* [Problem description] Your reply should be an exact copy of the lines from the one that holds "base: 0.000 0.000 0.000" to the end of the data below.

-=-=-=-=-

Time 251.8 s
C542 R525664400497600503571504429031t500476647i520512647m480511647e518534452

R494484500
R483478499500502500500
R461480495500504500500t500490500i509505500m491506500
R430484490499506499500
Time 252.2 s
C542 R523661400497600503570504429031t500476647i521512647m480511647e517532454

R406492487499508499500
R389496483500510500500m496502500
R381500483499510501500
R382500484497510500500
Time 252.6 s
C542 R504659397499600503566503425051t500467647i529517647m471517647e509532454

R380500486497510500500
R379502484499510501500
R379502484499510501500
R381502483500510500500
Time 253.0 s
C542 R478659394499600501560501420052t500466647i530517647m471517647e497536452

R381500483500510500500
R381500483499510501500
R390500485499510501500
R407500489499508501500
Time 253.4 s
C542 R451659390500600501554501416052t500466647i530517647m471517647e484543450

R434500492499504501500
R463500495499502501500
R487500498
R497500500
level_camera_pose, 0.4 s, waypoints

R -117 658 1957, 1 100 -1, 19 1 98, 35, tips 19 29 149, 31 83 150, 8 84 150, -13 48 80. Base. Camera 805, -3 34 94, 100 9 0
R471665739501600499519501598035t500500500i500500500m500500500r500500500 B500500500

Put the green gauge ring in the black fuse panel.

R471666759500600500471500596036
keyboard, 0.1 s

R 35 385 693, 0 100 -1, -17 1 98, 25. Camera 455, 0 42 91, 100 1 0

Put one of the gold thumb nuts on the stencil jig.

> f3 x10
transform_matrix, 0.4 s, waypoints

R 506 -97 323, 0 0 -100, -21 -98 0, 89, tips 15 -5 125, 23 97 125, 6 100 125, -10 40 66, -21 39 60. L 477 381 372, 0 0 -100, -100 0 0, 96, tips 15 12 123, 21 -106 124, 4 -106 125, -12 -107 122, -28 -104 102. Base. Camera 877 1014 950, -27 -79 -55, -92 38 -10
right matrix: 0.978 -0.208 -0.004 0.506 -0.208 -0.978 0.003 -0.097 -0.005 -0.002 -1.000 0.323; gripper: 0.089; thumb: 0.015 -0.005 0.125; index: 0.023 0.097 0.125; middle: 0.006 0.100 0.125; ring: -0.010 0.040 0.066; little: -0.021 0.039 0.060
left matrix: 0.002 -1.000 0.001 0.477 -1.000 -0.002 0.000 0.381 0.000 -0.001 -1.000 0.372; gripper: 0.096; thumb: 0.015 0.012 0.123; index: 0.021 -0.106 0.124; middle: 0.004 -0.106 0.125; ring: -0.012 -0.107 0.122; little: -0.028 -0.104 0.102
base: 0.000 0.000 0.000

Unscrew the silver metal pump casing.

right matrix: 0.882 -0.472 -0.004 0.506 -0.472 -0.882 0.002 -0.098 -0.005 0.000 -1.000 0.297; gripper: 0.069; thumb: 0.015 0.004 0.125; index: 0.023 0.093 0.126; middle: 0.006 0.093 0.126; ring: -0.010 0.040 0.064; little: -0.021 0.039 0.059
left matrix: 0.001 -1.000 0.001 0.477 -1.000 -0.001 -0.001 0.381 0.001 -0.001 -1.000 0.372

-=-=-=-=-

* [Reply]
base: 0.000 0.000 0.000

Unscrew the silver metal pump casing.

right matrix: 0.882 -0.472 -0.004 0.506 -0.472 -0.882 0.002 -0.098 -0.005 0.000 -1.000 0.297; gripper: 0.069; thumb: 0.015 0.004 0.125; index: 0.023 0.093 0.126; middle: 0.006 0.093 0.126; ring: -0.010 0.040 0.064; little: -0.021 0.039 0.059
left matrix: 0.001 -1.000 0.001 0.477 -1.000 -0.001 -0.001 0.381 0.001 -0.001 -1.000 0.372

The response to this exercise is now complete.